REACTION OF WHEAT TO COMMON ROOT ROT: LINKAGE OF A MAJOR GENE, Crr, WITH THE CENTROMERE OF CHROMOSOME 5B

Abstract
Cadet (C), a cultivar of Triticum aestivum L., carries the major recessive gene, Crr, for moderate resistance to common root incited by Cochliobolus sativus (Ito and Kurib.) Drechs. ex Dastur, on the long arm of chromosome 5B. The highly susceptible cultivar, Rescue (R), has the dominant, epistatic allele, crr. The crossover distance from the centromere to this gene was estimated in the genetic background of both ''Cadet'' and ''Rescue''. The ditelosomic for the long arm of each of the lines Ct"5BL (Crr) and Rt"5BL (crr) was crossed by the corresponding reciprocal chromosome 5B substitutions, c-R5B (crr) and R-C5B (Crr).

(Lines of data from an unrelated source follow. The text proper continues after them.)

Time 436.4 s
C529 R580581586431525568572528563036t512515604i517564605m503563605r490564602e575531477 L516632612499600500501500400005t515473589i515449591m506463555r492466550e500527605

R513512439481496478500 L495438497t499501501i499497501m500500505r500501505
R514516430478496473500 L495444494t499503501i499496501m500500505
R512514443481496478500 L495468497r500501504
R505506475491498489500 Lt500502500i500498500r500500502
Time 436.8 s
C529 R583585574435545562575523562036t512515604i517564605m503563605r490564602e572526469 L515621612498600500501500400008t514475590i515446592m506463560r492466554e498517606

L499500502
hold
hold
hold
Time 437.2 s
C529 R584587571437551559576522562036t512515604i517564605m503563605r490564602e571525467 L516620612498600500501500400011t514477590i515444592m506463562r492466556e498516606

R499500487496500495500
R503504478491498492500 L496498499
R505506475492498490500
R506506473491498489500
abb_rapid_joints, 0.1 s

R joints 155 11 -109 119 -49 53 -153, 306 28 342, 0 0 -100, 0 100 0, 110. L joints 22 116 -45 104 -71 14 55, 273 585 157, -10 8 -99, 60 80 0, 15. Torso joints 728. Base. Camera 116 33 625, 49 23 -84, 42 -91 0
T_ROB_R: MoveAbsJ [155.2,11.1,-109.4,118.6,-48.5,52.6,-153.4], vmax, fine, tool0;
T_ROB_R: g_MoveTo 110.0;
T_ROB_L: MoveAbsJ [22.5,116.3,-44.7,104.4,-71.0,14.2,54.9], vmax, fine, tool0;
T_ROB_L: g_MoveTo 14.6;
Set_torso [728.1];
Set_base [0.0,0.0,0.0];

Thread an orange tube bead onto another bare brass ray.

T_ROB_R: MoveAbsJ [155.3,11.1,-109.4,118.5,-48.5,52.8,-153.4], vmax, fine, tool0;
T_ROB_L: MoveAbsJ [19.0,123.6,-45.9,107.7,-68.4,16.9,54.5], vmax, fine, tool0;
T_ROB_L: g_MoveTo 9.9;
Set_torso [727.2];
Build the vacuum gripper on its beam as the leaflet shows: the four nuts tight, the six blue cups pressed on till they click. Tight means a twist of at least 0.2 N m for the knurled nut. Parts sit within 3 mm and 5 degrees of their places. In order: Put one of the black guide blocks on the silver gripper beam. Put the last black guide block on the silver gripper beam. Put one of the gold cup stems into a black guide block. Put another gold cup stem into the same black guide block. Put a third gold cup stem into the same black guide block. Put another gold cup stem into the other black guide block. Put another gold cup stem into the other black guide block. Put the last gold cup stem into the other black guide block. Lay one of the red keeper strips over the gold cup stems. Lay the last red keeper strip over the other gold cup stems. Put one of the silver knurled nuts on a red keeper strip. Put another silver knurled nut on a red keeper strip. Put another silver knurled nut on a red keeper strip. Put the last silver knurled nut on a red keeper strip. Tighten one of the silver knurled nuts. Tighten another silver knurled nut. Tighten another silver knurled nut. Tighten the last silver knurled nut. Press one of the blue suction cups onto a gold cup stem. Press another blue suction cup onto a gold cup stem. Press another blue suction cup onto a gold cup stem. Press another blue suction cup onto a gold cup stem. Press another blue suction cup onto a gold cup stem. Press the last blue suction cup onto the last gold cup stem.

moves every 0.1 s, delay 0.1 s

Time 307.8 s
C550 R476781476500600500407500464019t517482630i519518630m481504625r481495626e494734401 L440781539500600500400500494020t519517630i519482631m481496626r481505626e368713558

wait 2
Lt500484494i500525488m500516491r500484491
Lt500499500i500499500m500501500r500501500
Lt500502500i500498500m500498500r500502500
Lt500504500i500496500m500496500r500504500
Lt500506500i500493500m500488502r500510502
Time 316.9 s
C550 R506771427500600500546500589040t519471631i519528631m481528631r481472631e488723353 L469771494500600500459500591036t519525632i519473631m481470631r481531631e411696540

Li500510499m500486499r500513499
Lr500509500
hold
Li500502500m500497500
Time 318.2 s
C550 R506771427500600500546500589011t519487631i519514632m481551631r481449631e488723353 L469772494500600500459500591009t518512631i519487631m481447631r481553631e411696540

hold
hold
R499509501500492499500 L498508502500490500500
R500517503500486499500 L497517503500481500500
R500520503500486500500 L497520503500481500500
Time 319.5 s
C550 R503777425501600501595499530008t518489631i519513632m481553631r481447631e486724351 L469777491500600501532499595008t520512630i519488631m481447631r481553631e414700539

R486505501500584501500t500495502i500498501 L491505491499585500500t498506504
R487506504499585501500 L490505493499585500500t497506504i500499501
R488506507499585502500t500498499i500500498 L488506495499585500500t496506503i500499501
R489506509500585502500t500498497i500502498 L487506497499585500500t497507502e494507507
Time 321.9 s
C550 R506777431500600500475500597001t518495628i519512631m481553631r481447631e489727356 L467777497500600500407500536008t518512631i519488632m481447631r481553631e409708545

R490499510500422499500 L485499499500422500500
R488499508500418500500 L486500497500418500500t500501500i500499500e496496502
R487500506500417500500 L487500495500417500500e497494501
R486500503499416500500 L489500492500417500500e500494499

The F1, heterozygous for both the telocentric and the alleles, were then backcrossed by the appropriate recessive lines, ''Cadet'' and R-C5B. Each backcross plant was tested for its reaction to root rot and examined cytologically for the presence of a telocentric chromosome. The recombination frequency of the centromere, marked by the presence or absence of the telocentric, with alleles at the Crr locus was 42.9 .+-. 3.4% in the ''Cadet'' background. In the ''Rescue'' background, the recombination frequency was 36.1 .+-. 3.3%. The difference is attributed to a generally lower chiasma frequency in ''Rescue'' than in ''Cadet''.